A noteworthy approach in proof automation for proof assistants is the so-called hammer tools . Sledgehammer , for example, exports proof goals in Isabelle/HOL to various external automated theorem provers (ATPs) to exploit the state-of-the-art proof automation of these backend provers; however, the discrepancies between the polymorphic higher-order logic of Isabelle/HOL and the monomorphic first-order logic of the backend provers severely impair sledgehammer’s performance when it comes to inductive theorem proving (ITP).

This is unfortunate for two reasons. First, many Isabelle users chose Isabelle/HOL precisely because its higher-order logic is expressive enough to specify mathematical objects and procedures involving recursion without introducing new axioms. Second, induction lies at the heart of mathematics and computer science.
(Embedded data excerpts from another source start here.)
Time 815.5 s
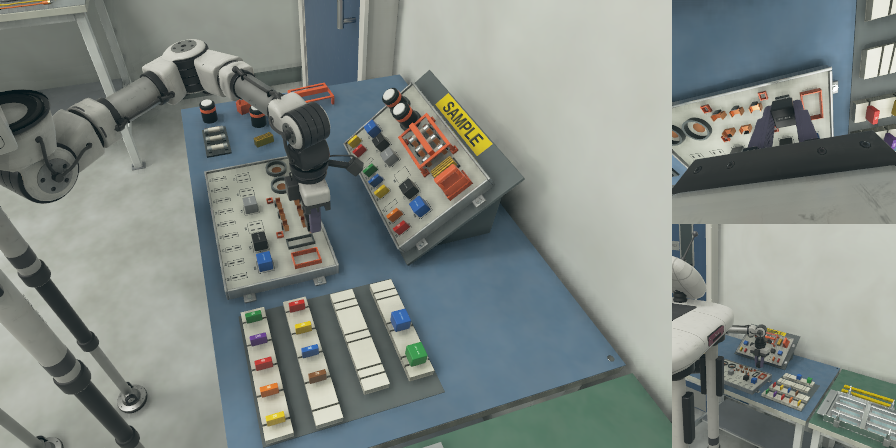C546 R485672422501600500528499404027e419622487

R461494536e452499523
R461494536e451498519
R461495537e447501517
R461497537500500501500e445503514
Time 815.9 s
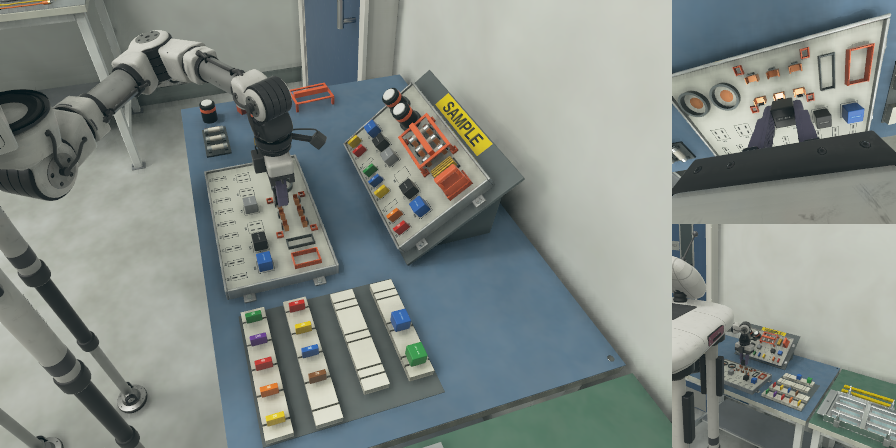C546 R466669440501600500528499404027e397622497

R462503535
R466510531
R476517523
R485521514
For instance, induction is often necessary for reasoning about natural numbers, recursive data-structures, such as lists and trees, computer programs containing recursion and iteration .
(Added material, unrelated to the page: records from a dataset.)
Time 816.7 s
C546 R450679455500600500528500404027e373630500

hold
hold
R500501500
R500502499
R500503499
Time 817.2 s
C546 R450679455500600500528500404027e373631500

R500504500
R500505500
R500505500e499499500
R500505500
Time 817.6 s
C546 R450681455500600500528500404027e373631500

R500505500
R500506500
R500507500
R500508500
This way ITP remains as a long-standing challenge in computer science, and its automation is much needed. Facing the limited automation in ITP, Gramlich surveyed the problems in ITP and presented the following prediction in 2005:

in the near future, ITP will only be successful for very specialized domains for very restricted classes of conjectures. ITP will continue to be a very challenging engineering process.

We address this conundrum with our domain-specific language, LiFtEr. LiFtEr allows experienced Isabelle users to encode their induction heuristics in a style independent of problem domains. LiFtEr’s interpreter mechanically checks if a given application of induction is compatible with the induction heuristics written by experienced users. Our research hypothesis is that:

it is possible to encode valuable induction heuristics for Isabelle/HOL in LiFtEr and such heuristics can be valid across diverse problem domains, because LiFtEr allows for meta-reasoning on applications of induction methods, without relying on concrete proof goals, their underlying proof states, nor concrete applications of induction methods.
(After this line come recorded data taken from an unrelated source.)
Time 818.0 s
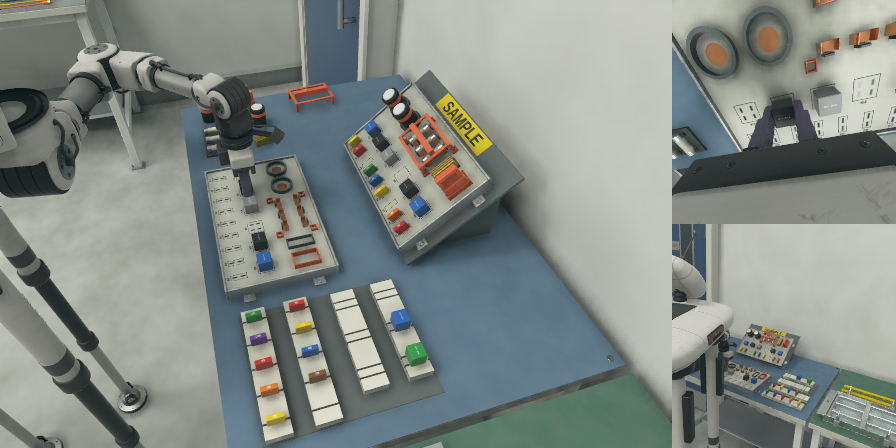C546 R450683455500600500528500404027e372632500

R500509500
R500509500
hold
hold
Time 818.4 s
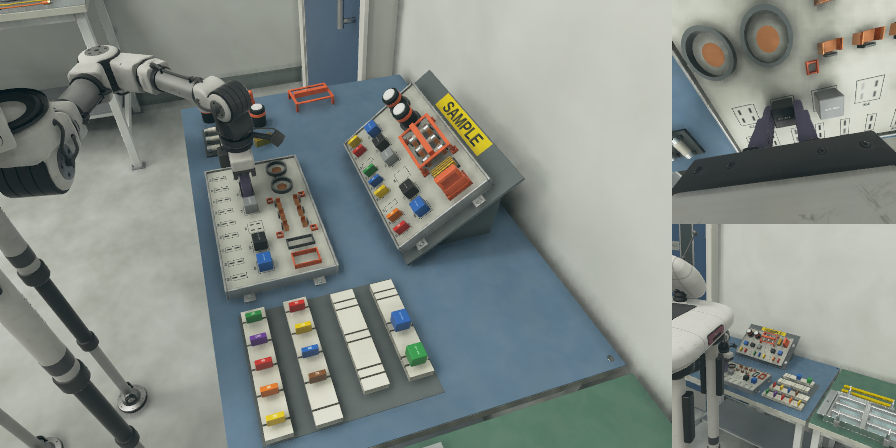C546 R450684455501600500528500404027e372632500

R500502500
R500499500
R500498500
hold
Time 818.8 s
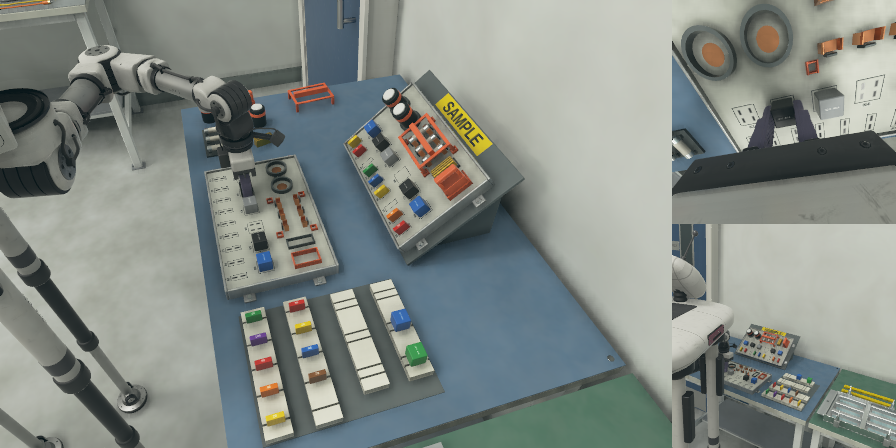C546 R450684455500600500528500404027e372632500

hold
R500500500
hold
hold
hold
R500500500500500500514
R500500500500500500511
In the rest of the paper, we first review how induction works in Isabelle in Section 2. Then, we give the overview of LiFtEr and its syntax in Section 3. Section 4 presents six small example assertions written in LiFtEr and demonstrates how to write induction heuristics for our ongoing example about `rev` and `itrev`. Section 5 shows that the LiFtEr assertions from Section 4 are applicable to an inductive problem in a completely unrelated problem domain. Then, Section 6 reveals LiFtEr’s internal pre-processing stage, which allowed for intuitive reasoning about inductive problems. We compare LiFtEr with other work for inductive theorem proving in Section 7 before summarizing our contributions and future work in Section 8. Our working prototype is available at GitHub .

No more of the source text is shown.